Persona Identities, a rising Y Combinator company in the identity verification space, is hiring aggressively for Backend / Full-stack roles in 2026. Their OA does NOT follow the LeetCode style — they use CodeSignal's "four-level progressive task" framework, where one prompt unlocks four levels and your earlier code must remain compatible with later levels. The classic prompt is the "In-Memory Database", now nearly a Persona OA signature, also seen at Ramp and Square.

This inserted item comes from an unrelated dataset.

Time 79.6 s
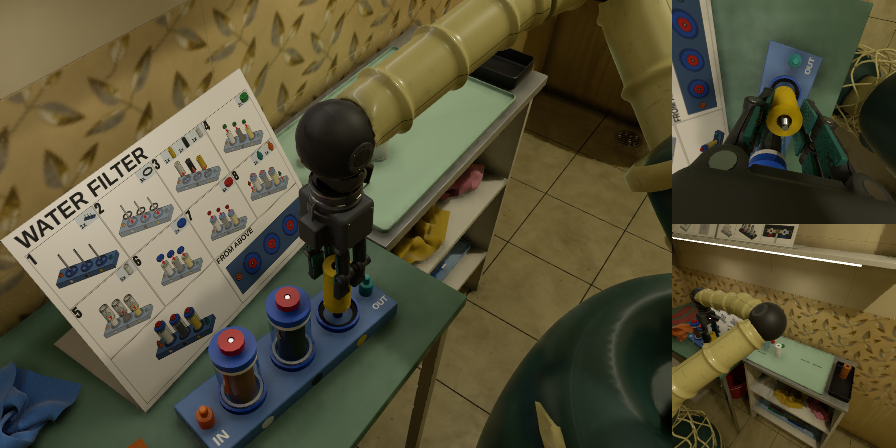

This article is based on a recent Persona OA debrief from candidates. We'll break down Levels 1-4 with incrementally refactorable Python implementations, and call out exactly where each level traps people.
Persona OA Overview
| Dimension | Detail |
|---|---|
| Platform | CodeSignal General Coding Framework |
| Duration | 90 minutes (IDE familiarization included) |
| Question | 1 prompt × 4 progressive levels |
| Test cases | ~25-30 total |
| Language | Python / Java / Go / JS — Python has highest pass rate |
| Scoring | 100 pts (L1=20, L2=25, L3=25, L4=30) |
CodeSignal's nuance: each level only reveals its own tests, and you must pass the current level to unlock the next. If you hard-code value types in Level 1, you'll be forced into a painful rewrite by Level 3.
Level 1: Basic Key-Value Operations
Problem
Implement an in-memory database supporting:
SET <key> <field> <value>— store a field under a recordGET <key> <field>— return value, or empty string if missingDELETE <key> <field>— delete field; return"true"or"false"
All return values must be strings.
Approach
Natural two-level dict: db[key][field] = value. The key trick is do not create empty dicts eagerly — that pollutes backups in Level 4.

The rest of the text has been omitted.